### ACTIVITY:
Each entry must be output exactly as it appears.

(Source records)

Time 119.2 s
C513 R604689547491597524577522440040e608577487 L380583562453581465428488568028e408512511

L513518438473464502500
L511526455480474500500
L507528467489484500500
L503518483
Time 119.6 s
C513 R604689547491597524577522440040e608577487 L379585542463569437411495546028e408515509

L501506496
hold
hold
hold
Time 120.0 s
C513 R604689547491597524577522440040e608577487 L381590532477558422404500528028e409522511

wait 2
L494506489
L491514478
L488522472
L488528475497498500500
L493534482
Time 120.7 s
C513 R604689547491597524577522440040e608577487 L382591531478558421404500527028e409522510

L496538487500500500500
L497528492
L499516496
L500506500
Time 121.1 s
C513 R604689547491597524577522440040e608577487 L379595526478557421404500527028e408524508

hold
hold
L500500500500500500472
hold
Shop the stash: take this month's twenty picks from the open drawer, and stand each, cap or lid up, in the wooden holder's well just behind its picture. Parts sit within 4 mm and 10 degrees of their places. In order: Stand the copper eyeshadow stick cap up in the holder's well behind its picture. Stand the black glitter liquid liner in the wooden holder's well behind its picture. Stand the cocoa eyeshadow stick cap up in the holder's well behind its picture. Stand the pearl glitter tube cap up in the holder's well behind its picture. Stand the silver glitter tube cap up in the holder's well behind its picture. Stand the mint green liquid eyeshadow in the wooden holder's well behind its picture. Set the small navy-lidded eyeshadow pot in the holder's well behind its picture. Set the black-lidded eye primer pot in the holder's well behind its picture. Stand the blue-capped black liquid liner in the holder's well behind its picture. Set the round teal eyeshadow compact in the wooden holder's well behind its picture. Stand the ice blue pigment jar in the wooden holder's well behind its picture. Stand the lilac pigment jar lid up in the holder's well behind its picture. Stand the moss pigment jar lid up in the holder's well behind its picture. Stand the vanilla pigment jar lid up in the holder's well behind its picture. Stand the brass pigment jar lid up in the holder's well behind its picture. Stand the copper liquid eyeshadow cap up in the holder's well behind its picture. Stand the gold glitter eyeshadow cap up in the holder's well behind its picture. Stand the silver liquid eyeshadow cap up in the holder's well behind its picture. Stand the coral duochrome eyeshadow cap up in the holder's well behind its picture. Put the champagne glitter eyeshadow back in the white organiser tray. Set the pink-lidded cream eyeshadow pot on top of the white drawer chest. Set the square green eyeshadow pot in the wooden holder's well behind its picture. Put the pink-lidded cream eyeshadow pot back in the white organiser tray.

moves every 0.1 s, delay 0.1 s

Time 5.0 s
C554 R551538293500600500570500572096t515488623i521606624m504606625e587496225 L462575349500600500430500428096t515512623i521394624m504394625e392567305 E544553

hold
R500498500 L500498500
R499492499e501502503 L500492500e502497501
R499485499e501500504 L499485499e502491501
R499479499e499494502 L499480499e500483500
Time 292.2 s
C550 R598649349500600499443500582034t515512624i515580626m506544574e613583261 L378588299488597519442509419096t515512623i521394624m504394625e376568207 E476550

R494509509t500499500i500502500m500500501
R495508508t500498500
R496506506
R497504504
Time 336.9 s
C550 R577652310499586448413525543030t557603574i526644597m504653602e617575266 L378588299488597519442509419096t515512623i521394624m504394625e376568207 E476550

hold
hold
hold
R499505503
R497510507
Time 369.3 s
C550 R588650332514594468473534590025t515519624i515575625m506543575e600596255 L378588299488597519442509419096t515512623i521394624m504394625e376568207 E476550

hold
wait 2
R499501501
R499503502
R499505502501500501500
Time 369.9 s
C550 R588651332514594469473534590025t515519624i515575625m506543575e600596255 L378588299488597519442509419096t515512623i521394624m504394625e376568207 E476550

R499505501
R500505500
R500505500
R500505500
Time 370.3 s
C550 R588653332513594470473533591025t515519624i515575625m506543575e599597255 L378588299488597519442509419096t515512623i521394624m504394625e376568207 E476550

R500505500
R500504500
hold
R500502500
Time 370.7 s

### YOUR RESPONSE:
Time 119.2 s
C513 R604689547491597524577522440040e608577487 L380583562453581465428488568028e408512511

L513518438473464502500
L511526455480474500500
L507528467489484500500
L503518483
Time 119.6 s
C513 R604689547491597524577522440040e608577487 L379585542463569437411495546028e408515509

L501506496
hold
hold
hold
Time 120.0 s
C513 R604689547491597524577522440040e608577487 L381590532477558422404500528028e409522511

wait 2
L494506489
L491514478
L488522472
L488528475497498500500
L493534482
Time 120.7 s
C513 R604689547491597524577522440040e608577487 L382591531478558421404500527028e409522510

L496538487500500500500
L497528492
L499516496
L500506500
Time 121.1 s
C513 R604689547491597524577522440040e608577487 L379595526478557421404500527028e408524508

hold
hold
L500500500500500500472
hold
Shop the stash: take this month's twenty picks from the open drawer, and stand each, cap or lid up, in the wooden holder's well just behind its picture. Parts sit within 4 mm and 10 degrees of their places. In order: Stand the copper eyeshadow stick cap up in the holder's well behind its picture. Stand the black glitter liquid liner in the wooden holder's well behind its picture. Stand the cocoa eyeshadow stick cap up in the holder's well behind its picture. Stand the pearl glitter tube cap up in the holder's well behind its picture. Stand the silver glitter tube cap up in the holder's well behind its picture. Stand the mint green liquid eyeshadow in the wooden holder's well behind its picture. Set the small navy-lidded eyeshadow pot in the holder's well behind its picture. Set the black-lidded eye primer pot in the holder's well behind its picture. Stand the blue-capped black liquid liner in the holder's well behind its picture. Set the round teal eyeshadow compact in the wooden holder's well behind its picture. Stand the ice blue pigment jar in the wooden holder's well behind its picture. Stand the lilac pigment jar lid up in the holder's well behind its picture. Stand the moss pigment jar lid up in the holder's well behind its picture. Stand the vanilla pigment jar lid up in the holder's well behind its picture. Stand the brass pigment jar lid up in the holder's well behind its picture. Stand the copper liquid eyeshadow cap up in the holder's well behind its picture. Stand the gold glitter eyeshadow cap up in the holder's well behind its picture. Stand the silver liquid eyeshadow cap up in the holder's well behind its picture. Stand the coral duochrome eyeshadow cap up in the holder's well behind its picture. Put the champagne glitter eyeshadow back in the white organiser tray. Set the pink-lidded cream eyeshadow pot on top of the white drawer chest. Set the square green eyeshadow pot in the wooden holder's well behind its picture. Put the pink-lidded cream eyeshadow pot back in the white organiser tray.

moves every 0.1 s, delay 0.1 s

Time 5.0 s
C554 R551538293500600500570500572096t515488623i521606624m504606625e587496225 L462575349500600500430500428096t515512623i521394624m504394625e392567305 E544553

hold
R500498500 L500498500
R499492499e501502503 L500492500e502497501
R499485499e501500504 L499485499e502491501
R499479499e499494502 L499480499e500483500
Time 292.2 s
C550 R598649349500600499443500582034t515512624i515580626m506544574e613583261 L378588299488597519442509419096t515512623i521394624m504394625e376568207 E476550

R494509509t500499500i500502500m500500501
R495508508t500498500
R496506506
R497504504
Time 336.9 s
C550 R577652310499586448413525543030t557603574i526644597m504653602e617575266 L378588299488597519442509419096t515512623i521394624m504394625e376568207 E476550

hold
hold
hold
R499505503
R497510507
Time 369.3 s
C550 R588650332514594468473534590025t515519624i515575625m506543575e600596255 L378588299488597519442509419096t515512623i521394624m504394625e376568207 E476550

hold
wait 2
R499501501
R499503502
R499505502501500501500
Time 369.9 s
C550 R588651332514594469473534590025t515519624i515575625m506543575e600596255 L378588299488597519442509419096t515512623i521394624m504394625e376568207 E476550

R499505501
R500505500
R500505500
R500505500
Time 370.3 s
C550 R588653332513594470473533591025t515519624i515575625m506543575e599597255 L378588299488597519442509419096t515512623i521394624m504394625e376568207 E476550

R500505500
R500504500
hold
R500502500
Time 370.7 s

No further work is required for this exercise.